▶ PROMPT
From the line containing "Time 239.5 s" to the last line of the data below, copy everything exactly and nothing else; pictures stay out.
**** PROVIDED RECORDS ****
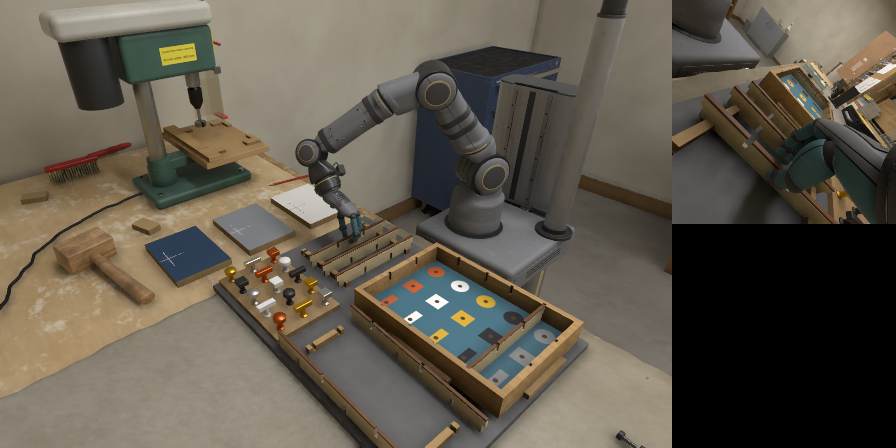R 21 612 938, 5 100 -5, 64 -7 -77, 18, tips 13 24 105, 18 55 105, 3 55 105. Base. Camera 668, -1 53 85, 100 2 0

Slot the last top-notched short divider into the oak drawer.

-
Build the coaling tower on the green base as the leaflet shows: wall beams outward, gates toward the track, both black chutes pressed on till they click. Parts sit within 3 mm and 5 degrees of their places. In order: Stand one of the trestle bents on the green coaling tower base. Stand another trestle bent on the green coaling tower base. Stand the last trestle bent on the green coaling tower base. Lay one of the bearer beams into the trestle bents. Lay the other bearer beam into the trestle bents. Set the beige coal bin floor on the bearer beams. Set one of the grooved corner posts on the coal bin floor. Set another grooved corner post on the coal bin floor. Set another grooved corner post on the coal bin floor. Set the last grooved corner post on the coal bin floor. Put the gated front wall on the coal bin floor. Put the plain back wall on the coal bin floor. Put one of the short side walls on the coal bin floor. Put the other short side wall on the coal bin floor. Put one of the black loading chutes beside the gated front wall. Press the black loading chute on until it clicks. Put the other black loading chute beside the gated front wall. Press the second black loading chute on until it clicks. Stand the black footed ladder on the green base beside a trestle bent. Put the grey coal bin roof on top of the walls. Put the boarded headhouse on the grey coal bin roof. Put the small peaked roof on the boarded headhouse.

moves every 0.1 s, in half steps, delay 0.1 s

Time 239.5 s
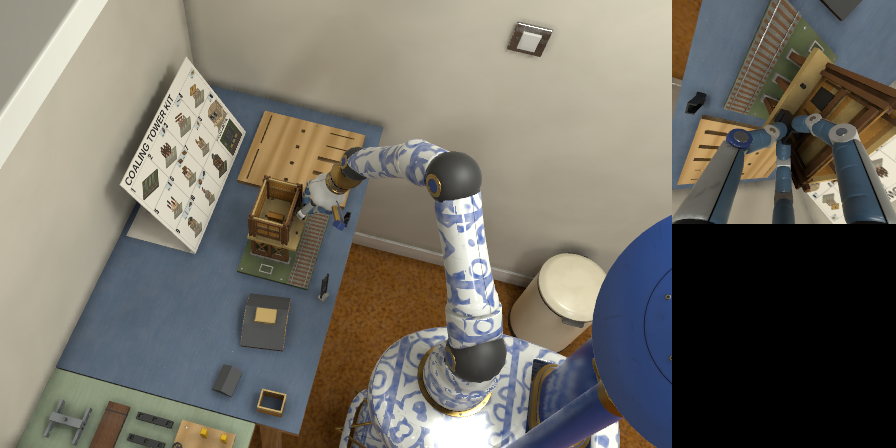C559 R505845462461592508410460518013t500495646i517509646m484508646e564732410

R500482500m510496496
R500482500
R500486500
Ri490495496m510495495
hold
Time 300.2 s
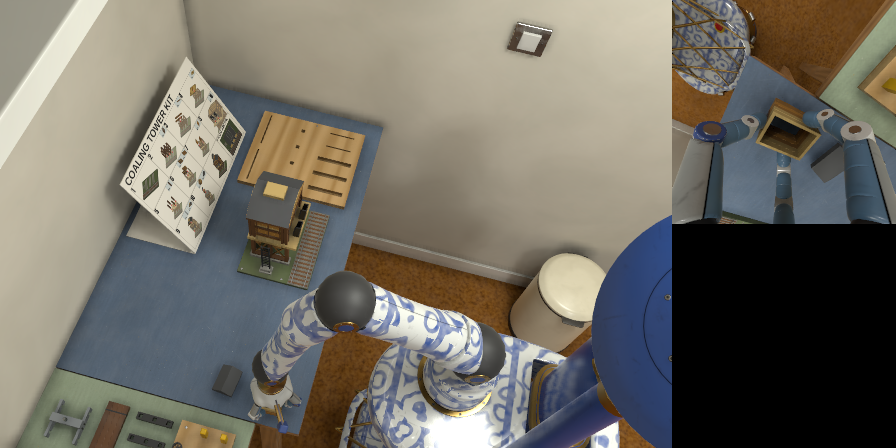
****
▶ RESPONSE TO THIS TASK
Time 239.5 s
C559 R505845462461592508410460518013t500495646i517509646m484508646e564732410

R500482500m510496496
R500482500
R500486500
Ri490495496m510495495
hold
Time 300.2 s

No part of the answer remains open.